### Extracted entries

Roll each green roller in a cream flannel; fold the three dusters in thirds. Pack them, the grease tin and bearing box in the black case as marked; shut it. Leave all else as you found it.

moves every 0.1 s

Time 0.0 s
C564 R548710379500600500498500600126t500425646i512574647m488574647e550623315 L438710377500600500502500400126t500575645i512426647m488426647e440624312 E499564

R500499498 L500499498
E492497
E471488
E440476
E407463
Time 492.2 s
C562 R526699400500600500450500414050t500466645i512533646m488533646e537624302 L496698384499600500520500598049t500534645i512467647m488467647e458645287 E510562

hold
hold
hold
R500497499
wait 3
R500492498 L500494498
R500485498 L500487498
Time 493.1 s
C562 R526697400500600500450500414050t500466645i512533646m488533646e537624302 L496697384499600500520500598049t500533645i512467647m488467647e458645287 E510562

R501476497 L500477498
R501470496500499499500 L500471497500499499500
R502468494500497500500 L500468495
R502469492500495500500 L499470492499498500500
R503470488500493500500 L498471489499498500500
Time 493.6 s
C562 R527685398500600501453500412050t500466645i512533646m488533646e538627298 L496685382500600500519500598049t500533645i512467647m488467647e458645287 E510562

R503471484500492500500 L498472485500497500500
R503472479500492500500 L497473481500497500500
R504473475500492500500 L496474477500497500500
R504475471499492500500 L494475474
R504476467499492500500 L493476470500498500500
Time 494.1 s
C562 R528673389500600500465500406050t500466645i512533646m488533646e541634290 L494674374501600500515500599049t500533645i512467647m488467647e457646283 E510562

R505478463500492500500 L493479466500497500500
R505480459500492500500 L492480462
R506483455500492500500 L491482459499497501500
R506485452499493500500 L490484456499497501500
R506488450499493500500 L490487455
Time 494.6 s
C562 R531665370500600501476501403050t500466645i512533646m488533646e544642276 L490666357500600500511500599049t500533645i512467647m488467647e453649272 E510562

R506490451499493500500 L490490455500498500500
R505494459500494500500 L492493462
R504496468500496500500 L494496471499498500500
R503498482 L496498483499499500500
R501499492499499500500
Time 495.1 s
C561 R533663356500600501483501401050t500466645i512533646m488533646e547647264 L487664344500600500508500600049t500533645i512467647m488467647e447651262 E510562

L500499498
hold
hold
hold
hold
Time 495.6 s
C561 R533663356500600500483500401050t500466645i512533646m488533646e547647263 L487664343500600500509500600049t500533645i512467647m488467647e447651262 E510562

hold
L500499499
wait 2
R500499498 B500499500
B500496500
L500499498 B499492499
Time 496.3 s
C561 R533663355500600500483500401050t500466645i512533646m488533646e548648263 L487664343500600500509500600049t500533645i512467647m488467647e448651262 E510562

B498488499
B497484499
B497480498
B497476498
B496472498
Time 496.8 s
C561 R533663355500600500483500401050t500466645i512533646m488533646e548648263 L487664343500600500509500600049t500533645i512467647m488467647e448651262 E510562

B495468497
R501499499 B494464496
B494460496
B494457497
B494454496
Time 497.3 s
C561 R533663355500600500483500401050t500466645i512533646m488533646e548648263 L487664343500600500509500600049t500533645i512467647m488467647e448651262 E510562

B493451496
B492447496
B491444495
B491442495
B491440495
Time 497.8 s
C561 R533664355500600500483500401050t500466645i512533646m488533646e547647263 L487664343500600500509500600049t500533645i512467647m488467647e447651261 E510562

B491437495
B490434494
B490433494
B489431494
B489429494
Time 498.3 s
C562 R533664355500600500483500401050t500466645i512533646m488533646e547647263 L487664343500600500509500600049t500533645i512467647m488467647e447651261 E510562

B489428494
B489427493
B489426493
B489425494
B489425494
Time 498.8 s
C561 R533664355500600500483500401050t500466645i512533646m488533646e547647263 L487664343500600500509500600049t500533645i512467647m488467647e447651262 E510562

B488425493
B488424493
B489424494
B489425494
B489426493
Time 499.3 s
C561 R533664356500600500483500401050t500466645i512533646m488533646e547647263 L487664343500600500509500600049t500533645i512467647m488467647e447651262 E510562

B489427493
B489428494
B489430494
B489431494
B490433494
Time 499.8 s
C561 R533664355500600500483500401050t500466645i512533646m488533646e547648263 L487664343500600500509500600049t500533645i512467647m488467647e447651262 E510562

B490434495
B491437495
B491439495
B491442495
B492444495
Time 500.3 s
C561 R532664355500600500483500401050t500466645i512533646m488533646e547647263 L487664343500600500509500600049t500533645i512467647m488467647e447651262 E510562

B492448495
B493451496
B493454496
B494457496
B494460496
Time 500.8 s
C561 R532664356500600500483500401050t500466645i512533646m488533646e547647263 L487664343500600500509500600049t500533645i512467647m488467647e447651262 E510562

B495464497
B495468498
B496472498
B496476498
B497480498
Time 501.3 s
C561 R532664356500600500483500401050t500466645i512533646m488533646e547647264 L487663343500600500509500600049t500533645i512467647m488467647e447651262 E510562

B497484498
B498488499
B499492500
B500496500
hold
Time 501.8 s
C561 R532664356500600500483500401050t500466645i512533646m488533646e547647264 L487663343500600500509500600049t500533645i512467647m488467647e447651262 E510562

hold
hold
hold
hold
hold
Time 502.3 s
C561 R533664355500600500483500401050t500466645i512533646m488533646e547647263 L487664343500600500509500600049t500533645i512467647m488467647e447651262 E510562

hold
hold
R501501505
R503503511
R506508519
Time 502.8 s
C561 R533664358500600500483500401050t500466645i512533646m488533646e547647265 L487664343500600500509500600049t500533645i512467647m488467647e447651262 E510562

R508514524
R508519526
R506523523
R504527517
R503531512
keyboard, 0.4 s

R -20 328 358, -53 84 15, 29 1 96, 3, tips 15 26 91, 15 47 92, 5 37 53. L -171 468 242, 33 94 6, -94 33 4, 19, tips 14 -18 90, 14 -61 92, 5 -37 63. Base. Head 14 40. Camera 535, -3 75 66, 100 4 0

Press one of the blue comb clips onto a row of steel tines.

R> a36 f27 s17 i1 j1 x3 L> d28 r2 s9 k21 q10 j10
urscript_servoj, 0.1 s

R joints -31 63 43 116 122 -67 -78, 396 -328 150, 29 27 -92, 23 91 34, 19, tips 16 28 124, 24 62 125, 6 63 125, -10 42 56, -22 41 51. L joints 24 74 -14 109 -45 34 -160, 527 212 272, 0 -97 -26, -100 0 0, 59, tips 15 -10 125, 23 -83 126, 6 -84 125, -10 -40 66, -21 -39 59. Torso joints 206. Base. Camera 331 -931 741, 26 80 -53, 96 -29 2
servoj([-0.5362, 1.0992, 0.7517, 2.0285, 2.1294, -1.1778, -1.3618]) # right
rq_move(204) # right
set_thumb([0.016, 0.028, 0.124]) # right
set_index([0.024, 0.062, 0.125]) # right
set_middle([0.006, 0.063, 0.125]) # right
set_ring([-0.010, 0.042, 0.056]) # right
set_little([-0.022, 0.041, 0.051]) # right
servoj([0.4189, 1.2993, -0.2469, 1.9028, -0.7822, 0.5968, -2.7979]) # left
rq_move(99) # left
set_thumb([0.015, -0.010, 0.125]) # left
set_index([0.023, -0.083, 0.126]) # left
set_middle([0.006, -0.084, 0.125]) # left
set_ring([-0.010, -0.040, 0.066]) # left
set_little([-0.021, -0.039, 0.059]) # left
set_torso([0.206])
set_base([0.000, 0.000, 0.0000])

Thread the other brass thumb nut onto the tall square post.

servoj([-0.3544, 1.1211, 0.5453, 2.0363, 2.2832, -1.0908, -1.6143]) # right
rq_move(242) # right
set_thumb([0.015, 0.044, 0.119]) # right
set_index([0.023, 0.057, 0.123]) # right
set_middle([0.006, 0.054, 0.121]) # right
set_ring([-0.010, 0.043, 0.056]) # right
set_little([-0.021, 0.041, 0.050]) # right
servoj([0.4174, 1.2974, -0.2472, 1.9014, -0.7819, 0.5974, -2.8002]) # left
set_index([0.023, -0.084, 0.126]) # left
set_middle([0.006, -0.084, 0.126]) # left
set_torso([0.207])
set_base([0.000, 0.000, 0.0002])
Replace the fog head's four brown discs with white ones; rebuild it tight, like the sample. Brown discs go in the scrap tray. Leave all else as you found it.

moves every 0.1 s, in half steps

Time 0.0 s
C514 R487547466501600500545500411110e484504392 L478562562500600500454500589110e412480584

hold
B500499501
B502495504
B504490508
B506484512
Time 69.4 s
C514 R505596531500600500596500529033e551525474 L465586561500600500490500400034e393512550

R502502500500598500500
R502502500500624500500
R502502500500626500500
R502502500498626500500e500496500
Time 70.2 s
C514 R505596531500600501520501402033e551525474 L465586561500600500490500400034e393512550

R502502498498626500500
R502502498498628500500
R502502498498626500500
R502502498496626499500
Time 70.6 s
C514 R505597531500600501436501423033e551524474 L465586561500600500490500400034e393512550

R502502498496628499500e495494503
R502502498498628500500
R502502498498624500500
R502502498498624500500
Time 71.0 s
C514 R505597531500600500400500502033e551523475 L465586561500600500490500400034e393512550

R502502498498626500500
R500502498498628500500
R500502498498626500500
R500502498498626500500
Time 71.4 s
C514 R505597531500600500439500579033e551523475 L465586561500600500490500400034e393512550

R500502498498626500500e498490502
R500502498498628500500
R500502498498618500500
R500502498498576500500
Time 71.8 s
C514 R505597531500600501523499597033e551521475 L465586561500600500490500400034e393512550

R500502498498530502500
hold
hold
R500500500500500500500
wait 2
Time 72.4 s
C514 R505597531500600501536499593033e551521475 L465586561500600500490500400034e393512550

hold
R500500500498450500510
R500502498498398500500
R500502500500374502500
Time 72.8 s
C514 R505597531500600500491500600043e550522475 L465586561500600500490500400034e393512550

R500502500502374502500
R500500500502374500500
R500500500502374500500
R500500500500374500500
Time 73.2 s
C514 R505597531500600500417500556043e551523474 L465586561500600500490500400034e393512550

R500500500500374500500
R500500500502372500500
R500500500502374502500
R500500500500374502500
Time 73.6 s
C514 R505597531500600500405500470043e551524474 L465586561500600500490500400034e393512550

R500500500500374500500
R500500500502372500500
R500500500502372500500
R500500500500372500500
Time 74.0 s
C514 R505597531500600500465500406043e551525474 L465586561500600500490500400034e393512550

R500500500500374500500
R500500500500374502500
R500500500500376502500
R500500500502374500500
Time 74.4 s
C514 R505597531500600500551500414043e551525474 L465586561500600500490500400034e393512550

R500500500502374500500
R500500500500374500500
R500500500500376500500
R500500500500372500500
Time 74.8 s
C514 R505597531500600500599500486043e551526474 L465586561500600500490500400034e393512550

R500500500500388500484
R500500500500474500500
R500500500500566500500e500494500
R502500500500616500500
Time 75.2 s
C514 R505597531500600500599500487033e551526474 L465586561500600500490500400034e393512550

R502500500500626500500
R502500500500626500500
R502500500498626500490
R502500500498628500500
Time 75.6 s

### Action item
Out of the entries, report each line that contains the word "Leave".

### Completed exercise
Roll each green roller in a cream flannel; fold the three dusters in thirds. Pack them, the grease tin and bearing box in the black case as marked; shut it. Leave all else as you found it.
Replace the fog head's four brown discs with white ones; rebuild it tight, like the sample. Brown discs go in the scrap tray. Leave all else as you found it.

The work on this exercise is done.